The record identifier is spelled "CONECT" (rather than having two N's) because the identifier word is limited to 6 characters. Take for example:
CONECT 2 0 3 0 0The zeros are optional. Each atom serial number occupies a 5-character slot filled with leading spaces. The following record means exactly the same as the first one above:
CONECT 3 2 4 8 33
CONECT 2 3The first line means that atom serial number 2 is connected to atom 3. The second line means that atom 3 is connected to atoms 2, 4, 8, and 33. (The second line does not mean that atom 2 is connected to atom 4!) Note that the connection of atoms 2 and 3 are specified twice, once in each direction. This type of double specification does not mean a double bond. Rather it is the officially correct way to specify all single bonds. However, Almost all PDB files contain exceptions to the single-bond double-specification rule. Evidently the Protein Data Bank has never enforced this rule, and therefore no existing software whic reads published PDB files can depend on it. RasMol and Chime, in fact, ignore all CONECT-specified bonds in which the serial number of the second atom is less than the serial number of the first. Thus, in the second line above, the 3-2 specification will be ignored.

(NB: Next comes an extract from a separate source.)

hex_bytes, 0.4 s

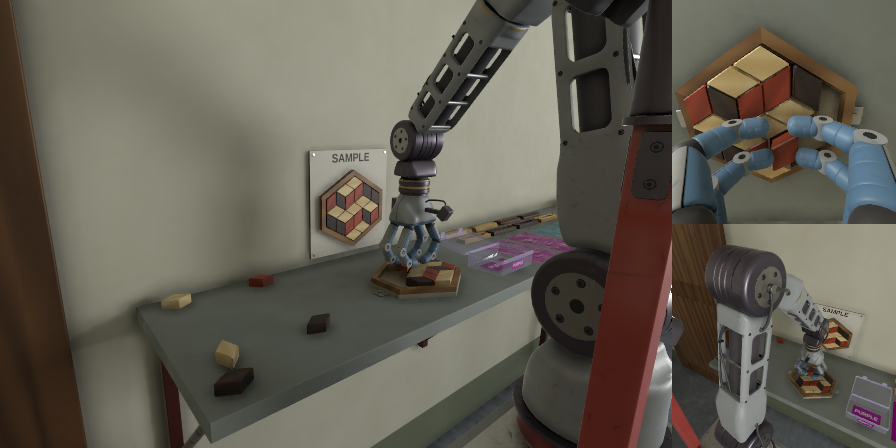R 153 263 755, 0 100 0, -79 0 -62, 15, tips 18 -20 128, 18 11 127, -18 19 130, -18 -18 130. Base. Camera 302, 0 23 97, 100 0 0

RasMol and Chime support a mechanism for specifying double or triple bonds in CONECT records which is not part of the official PDB standard. The PDB format standard makes no provision for specifying double or triple bonds.
According to the PDB format standard, only the second through fifth numbers in a CONECT record designate covalent bonds. The sixth and later numbers designate hydrogen bonds and salt bridges. However, RasMol and Chime interpret as covalent bonds up to six numbers per record, namely those in the second through seventh places. RasMol and Chime ignore any hydrogen bonds or salt bridges specified in the eighth position through the eleventh and final position.
Information in this document was gathered from the history of the RasMol EMail List (mostly from information contributed by Roger Sayle), from tests of RasMol and Chime, and from RasMol's C source code.
Wolfgang Kabsch and Christian Sander, "Dictionary of Protein Secondary Structure: Pattern Recognition of Hydrogen-Bonded and Geometrical Features", Biopolymers, Vol.22, pp.2577-2637, 1983.
Carey, Francis A., 1996, "Organic Chemistry, Third Edition", McGraw-Hill, New York.
Engh R A & Huber R (1991). Accurate bond and angle parameters for X-ray protein structure refinement. Acta Cryst., A47, 392-400.
ProCheck (Biotech Validation Suite for Protein Structures).
Source code references
The function which assigns bonds to pairs of atoms is Testbonded() in molecule.c.
Covalent and van der Waals radii are in the structure ElemStruct in abstree.h.
For protein backbone hbonds, see CalcProteinHBonds() in molecule.c, or search for "Kabsch".